Guo, Qiangqiang; Ren, Mengjuan; Wu, Shouyuan; Sun, Yajia; Wang, Jianjian; Wang, Qi; Ma, Yanfang; Song, Xuping; Chen, Yaolong.
Afiliação
  • Guo Q; School of Public Health, Lanzhou University, Lanzhou, China.
  • Ren M; School of Public Health, Lanzhou University, Lanzhou, China.
  • Wu S; School of Public Health, Lanzhou University, Lanzhou, China.
  • Sun Y; School of Public Health, Lanzhou University, Lanzhou, China.
  • Wang J; School of Public Health, Lanzhou University, Lanzhou, China.
  • Wang Q; Department of Health Research Methods, Evidence and Impact, Faculty of Health Sciences, McMaster University, Hamilton, ON, Canada.
  • Ma Y; McMaster Health Forum, McMaster University, Hamilton, ON, Canada.
  • Song X; School of Chinese Medicine, Hong Kong Baptist University, Kowloon Tong, Hong Kong SAR, China.
  • Chen Y; School of Public Health, Lanzhou University, Lanzhou, China.

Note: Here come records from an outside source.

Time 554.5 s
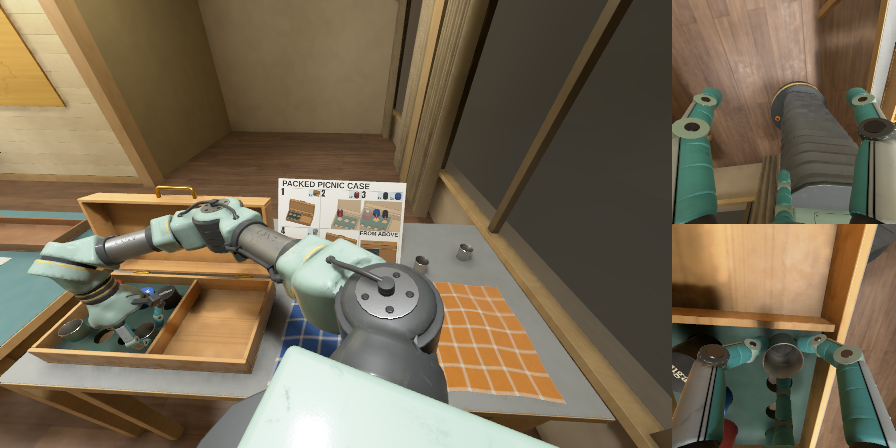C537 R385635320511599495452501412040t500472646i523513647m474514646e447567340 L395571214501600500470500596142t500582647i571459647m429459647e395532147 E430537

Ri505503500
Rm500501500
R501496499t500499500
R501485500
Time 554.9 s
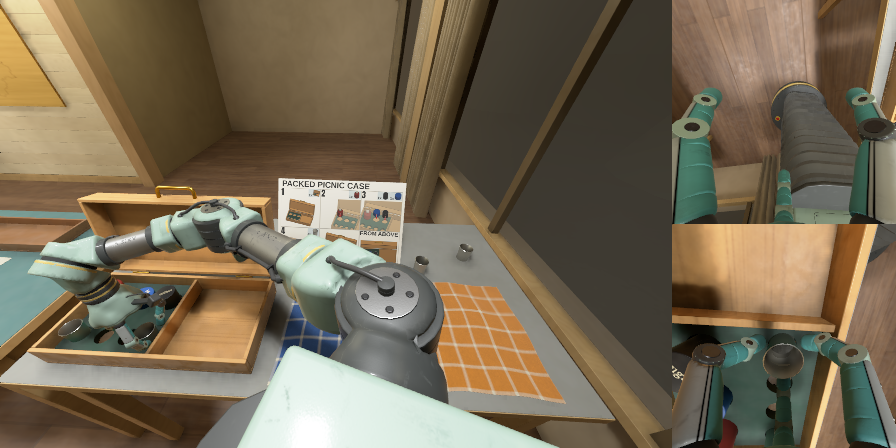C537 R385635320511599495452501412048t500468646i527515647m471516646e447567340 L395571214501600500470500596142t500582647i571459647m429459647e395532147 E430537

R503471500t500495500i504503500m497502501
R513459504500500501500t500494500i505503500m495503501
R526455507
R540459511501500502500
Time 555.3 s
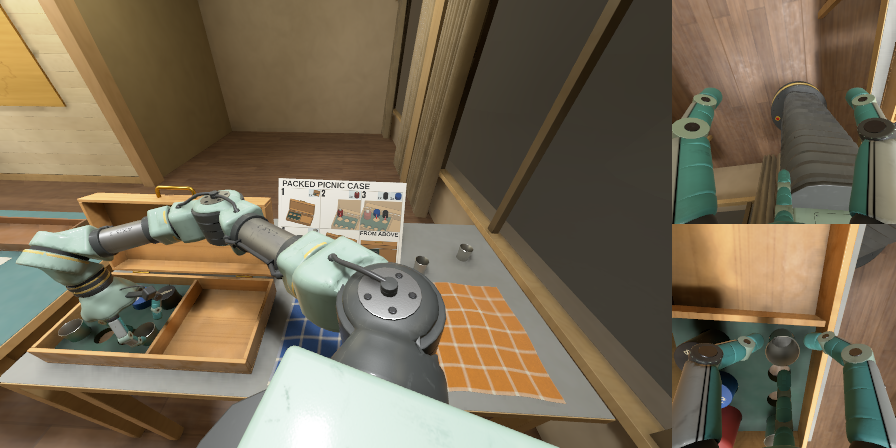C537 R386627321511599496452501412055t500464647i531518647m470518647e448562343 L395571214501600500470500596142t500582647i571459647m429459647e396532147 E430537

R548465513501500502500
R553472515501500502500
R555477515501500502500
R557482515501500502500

Front Public Health ; 10: 933665, 2022.
Article em En | MEDLINE | ID: mdl-36159306
Background: Artificial intelligence (AI) has become widely used in a variety of fields, including disease prediction, environmental monitoring, and pollutant prediction. In recent years, there has also been an increase in the volume of research into the application of AI to air pollution. This study aims to explore the latest trends in the application of AI in the field of air pollution. Methods: All literature on the application of AI to air pollution was searched from the Web of Science database. CiteSpace 5.8.R1 was used to analyze countries/regions, institutions, authors, keywords and references cited, and to reveal hot spots and frontiers of AI in atmospheric pollution. Results: Beginning in 1994, publications on AI in air pollution have increased in number, with a surge in research since 2017. The leading country and institution were China (N = 524) and the Chinese Academy of Sciences (N = 58), followed by the United States (N = 455) and Tsinghua University (N = 33), respectively. In addition, the United States (0.24) and the England (0.27) showed a high degree of centrality. Most of the identified articles were published in journals related to environmental science; the most cited journal was Atmospheric Environment, which reached nearly 1,000 citations. There were few collaborations among authors, institutions and countries. The hot topics were machine learning, air pollution and deep learning. The majority of the researchers concentrated on air pollutant concentration prediction, particularly the combined use of AI and environmental science methods, low-cost air quality sensors, indoor air quality, and thermal comfort. Conclusion: Researches in the field of AI and air pollution are expanding rapidly in recent years. The majority of scholars are from China and the United States, and the Chinese Academy of Sciences is the dominant research institution. The United States and the England contribute greatly to the development of the cooperation network. Cooperation among research institutions appears to be suboptimal, and strengthening cooperation could greatly benefit this field of research. The prediction of air pollutant concentrations, particularly PM2.5, low-cost air quality sensors, and thermal comfort are the current research hotspot.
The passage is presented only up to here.